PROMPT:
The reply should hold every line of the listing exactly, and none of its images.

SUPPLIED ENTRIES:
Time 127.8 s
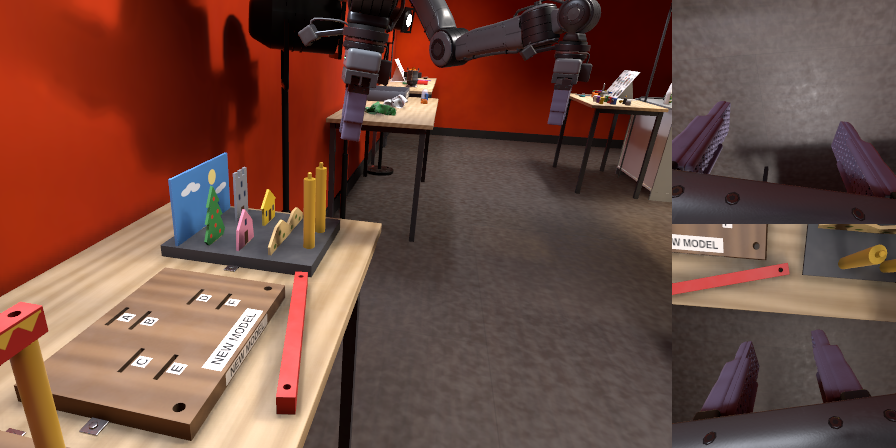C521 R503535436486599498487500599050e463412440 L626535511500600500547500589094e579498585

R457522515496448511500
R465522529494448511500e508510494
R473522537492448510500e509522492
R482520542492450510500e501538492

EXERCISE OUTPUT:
Time 127.8 s
C521 R503535436486599498487500599050e463412440 L626535511500600500547500589094e579498585

R457522515496448511500
R465522529494448511500e508510494
R473522537492448510500e509522492
R482520542492450510500e501538492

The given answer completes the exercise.